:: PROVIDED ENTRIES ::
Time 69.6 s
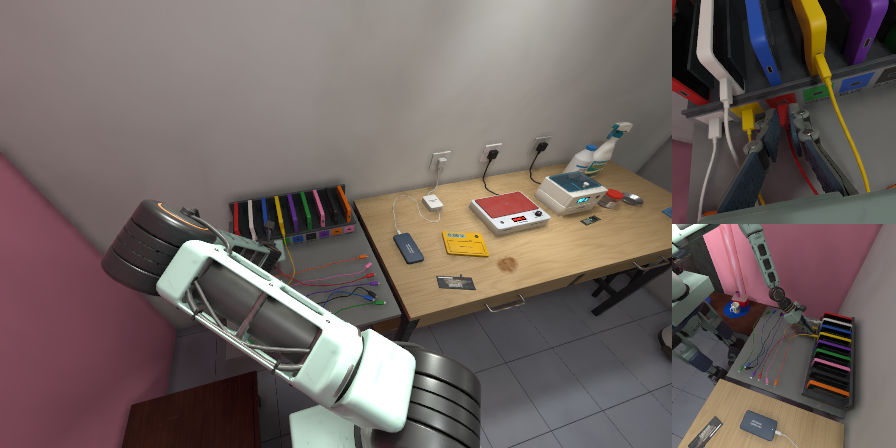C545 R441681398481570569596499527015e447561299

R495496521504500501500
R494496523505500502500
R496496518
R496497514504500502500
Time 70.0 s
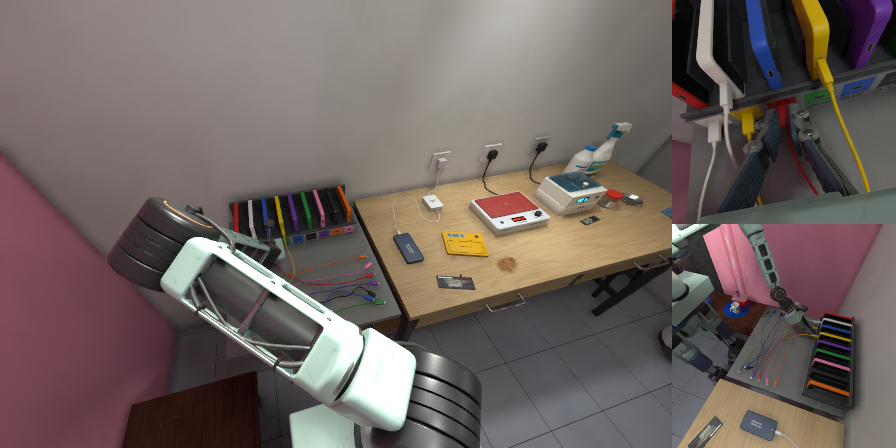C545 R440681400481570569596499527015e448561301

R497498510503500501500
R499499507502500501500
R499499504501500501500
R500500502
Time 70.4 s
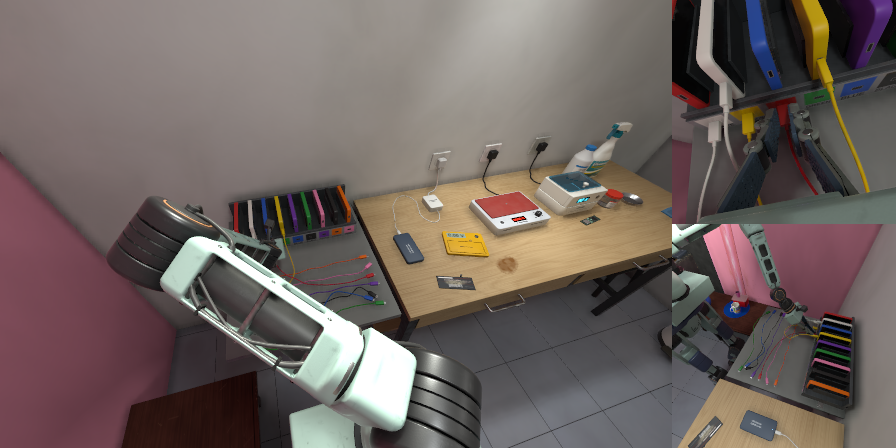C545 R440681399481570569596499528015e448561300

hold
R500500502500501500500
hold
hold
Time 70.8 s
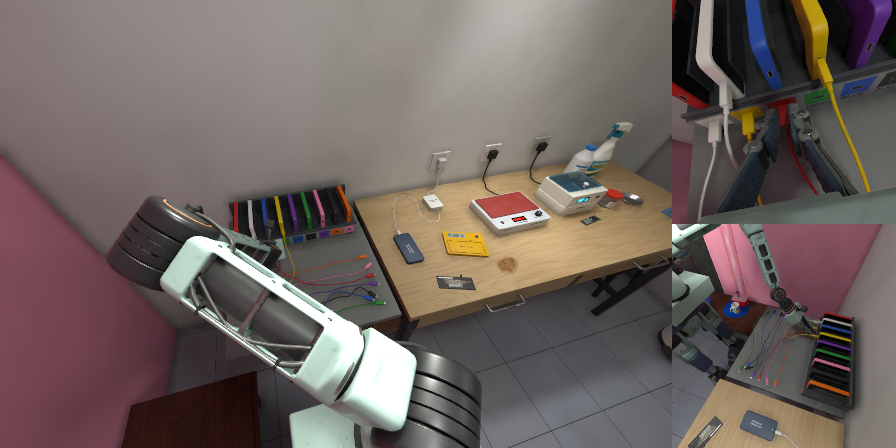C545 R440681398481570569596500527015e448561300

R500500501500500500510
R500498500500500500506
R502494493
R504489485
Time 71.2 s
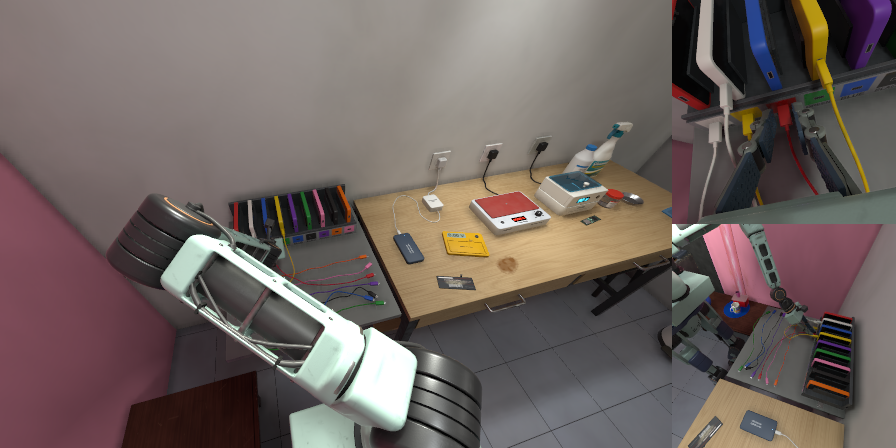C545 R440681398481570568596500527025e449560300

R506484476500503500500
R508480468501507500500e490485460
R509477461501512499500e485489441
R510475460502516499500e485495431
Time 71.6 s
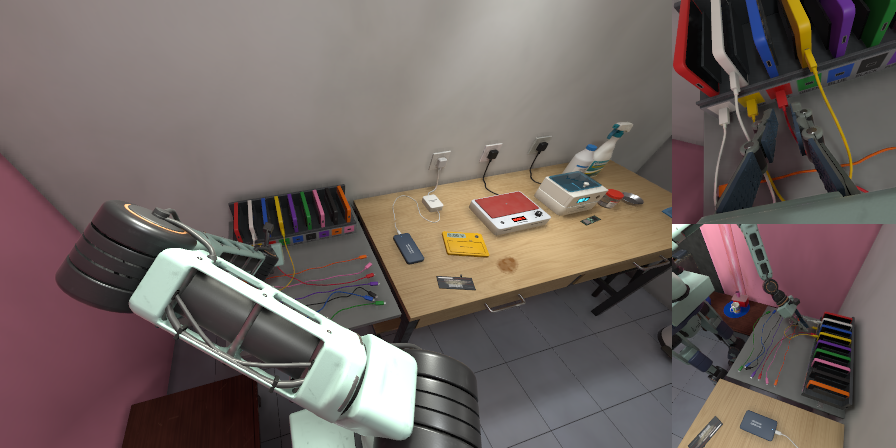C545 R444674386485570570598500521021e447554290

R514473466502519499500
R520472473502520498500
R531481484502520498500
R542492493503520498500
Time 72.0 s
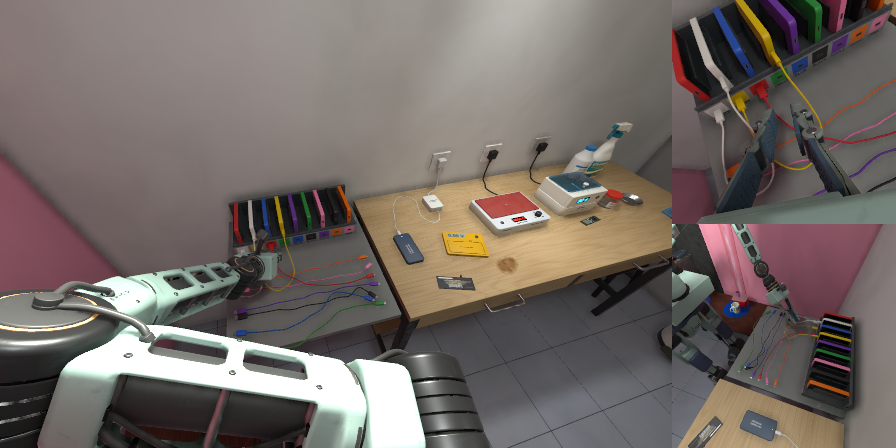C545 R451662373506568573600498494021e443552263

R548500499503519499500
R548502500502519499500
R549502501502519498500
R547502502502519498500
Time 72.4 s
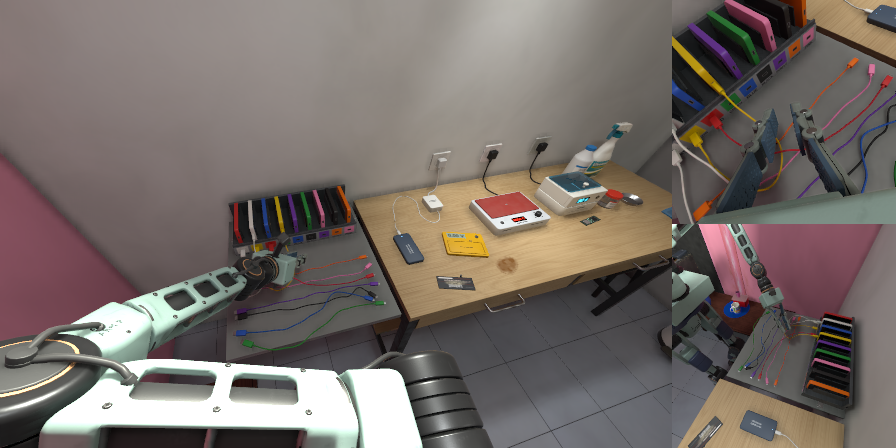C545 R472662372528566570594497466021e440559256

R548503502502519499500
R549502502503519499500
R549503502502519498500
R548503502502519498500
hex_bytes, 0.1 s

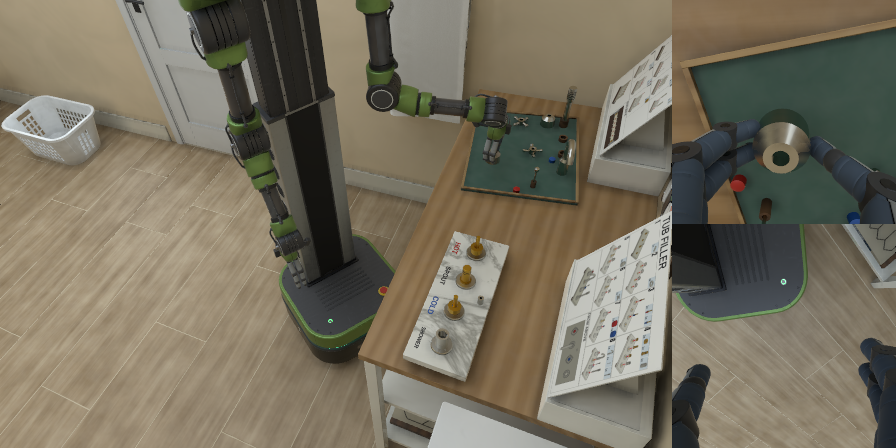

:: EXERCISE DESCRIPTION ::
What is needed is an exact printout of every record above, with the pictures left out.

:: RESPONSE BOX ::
Time 69.6 s
C545 R441681398481570569596499527015e447561299

R495496521504500501500
R494496523505500502500
R496496518
R496497514504500502500
Time 70.0 s
C545 R440681400481570569596499527015e448561301

R497498510503500501500
R499499507502500501500
R499499504501500501500
R500500502
Time 70.4 s
C545 R440681399481570569596499528015e448561300

hold
R500500502500501500500
hold
hold
Time 70.8 s
C545 R440681398481570569596500527015e448561300

R500500501500500500510
R500498500500500500506
R502494493
R504489485
Time 71.2 s
C545 R440681398481570568596500527025e449560300

R506484476500503500500
R508480468501507500500e490485460
R509477461501512499500e485489441
R510475460502516499500e485495431
Time 71.6 s
C545 R444674386485570570598500521021e447554290

R514473466502519499500
R520472473502520498500
R531481484502520498500
R542492493503520498500
Time 72.0 s
C545 R451662373506568573600498494021e443552263

R548500499503519499500
R548502500502519499500
R549502501502519498500
R547502502502519498500
Time 72.4 s
C545 R472662372528566570594497466021e440559256

R548503502502519499500
R549502502503519499500
R549503502502519498500
R548503502502519498500
hex_bytes, 0.1 s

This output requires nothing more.